There's nothing flakey about it

The new apartment is so much bigger than my previous place. That means that several items which I’ve had in storage are actually being used — or prominently on display.

Sunday afternoon I was cleaning up and organizing my bedroom, one of the last rooms in the house to be tended to. (I never got my bedroom painted in my old apartment, despite living there for 18 months). I took my box of Flutie Flakes and put them on top of my dresser, surrounded by a couple of stuffed hedgehogs and a stuffed bear.

And my girlfriend immediately started picking on me!

You’re thinking she was picking on my for owning stuffed animals, right? That’s where I thought she was going to go when she started laughing. I mean, what self-respecting adult male has a collection of stuffed animals that he keeps on display?

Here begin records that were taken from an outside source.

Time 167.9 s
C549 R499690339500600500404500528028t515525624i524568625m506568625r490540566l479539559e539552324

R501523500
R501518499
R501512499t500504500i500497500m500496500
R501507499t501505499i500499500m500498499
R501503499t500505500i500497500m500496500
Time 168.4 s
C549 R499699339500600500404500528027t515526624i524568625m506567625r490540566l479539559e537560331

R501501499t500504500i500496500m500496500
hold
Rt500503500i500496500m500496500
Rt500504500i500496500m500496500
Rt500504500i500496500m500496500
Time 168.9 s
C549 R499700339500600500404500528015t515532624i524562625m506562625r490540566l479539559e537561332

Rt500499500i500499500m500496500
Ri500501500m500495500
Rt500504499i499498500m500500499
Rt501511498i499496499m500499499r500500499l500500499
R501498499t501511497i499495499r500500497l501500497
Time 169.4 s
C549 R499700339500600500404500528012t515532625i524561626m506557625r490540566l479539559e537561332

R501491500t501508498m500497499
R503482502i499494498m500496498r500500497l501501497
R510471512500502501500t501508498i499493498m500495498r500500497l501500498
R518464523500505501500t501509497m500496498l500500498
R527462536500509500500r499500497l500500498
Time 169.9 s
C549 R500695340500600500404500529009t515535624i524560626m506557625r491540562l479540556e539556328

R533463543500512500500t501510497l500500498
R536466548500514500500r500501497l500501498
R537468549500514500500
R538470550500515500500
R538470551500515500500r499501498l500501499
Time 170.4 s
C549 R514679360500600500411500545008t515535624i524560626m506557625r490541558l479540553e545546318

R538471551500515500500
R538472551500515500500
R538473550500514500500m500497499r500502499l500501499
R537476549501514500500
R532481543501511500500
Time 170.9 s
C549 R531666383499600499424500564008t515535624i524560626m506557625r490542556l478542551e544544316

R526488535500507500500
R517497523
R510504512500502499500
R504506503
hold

But, no, she had seen the hedgehogs and the polar bear before. It was the Flutie Flakes that apparently drew her attention.

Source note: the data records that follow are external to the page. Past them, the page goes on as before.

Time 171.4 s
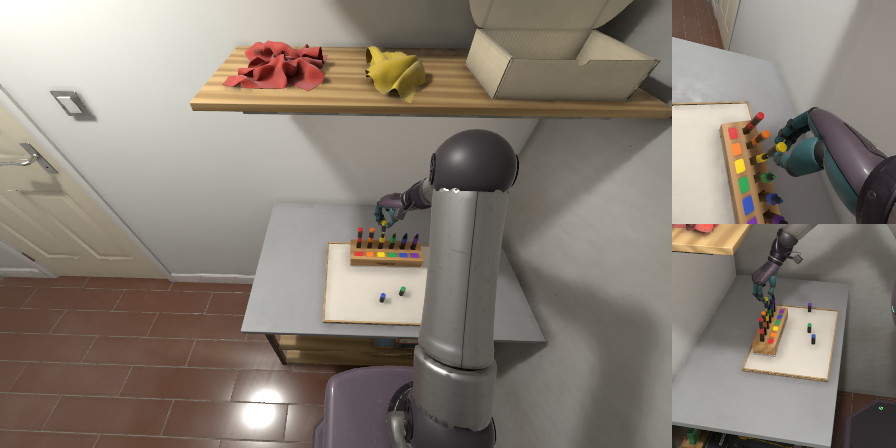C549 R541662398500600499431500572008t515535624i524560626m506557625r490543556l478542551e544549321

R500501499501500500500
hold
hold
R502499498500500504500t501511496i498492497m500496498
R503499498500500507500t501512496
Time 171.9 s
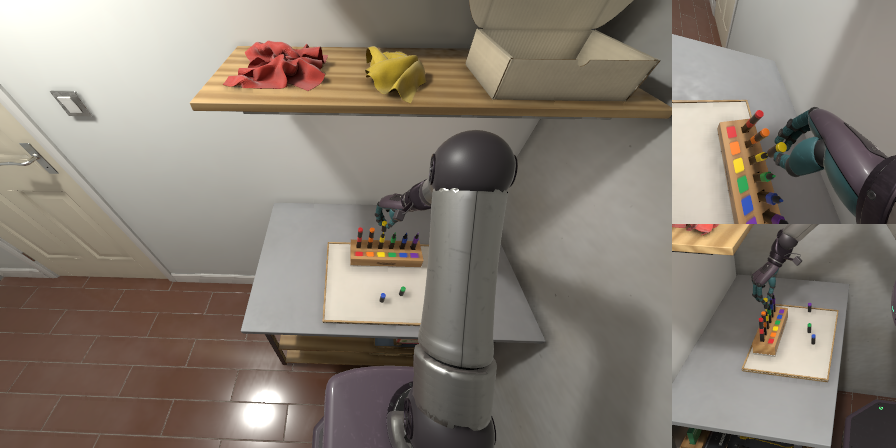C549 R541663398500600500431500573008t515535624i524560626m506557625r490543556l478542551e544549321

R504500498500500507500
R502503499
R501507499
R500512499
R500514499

The box is in pristine condition — still unopened. They go for about $10 on eBay. Of course, I didn’t know that until about 30 seconds ago because I’ve never considered selling it.

For one, it provides “10 essential vitamins and minerals.” For another thing, it’s kind of signed. In the same manner that all first-edition Flutie Flakes were signed. And lastly (this may be key), my dad gave it to me.

“I’ll bet 10 percent of men in Western New York still have a box of Flutie Flakes,” I told her.

She seemed to doubt this supposition on my part and contends that any self-respecting male that does have a box of Flutie Flakes has them hidden in a closet somewhere so his wife or girlfriend won’t throw it out.

I know I’ve said previously that I’m not a huge sports fan, but c’mon. Doug Flutie? How could you not like the guy. For a while, he was the hero of 50 percent of guys in the Buffalo area. The other 50 percent, for some reason, hated him.

Maybe she’s right. Maybe the “shrine” (her words not mine) to the Flutie Flakes is a bit much.

Eventually, they’ll end up on a shelf along with other items she’ll think should embarrass me but don’t, like my tin Labatt Blue sign which she suggested should go in the “man cave” (attic).

But for now, my box of Flutie Flakes will be prominently displayed in my bedroom — where no one other than her or I will see them.

But I have to ask you guys, where do you keep yours?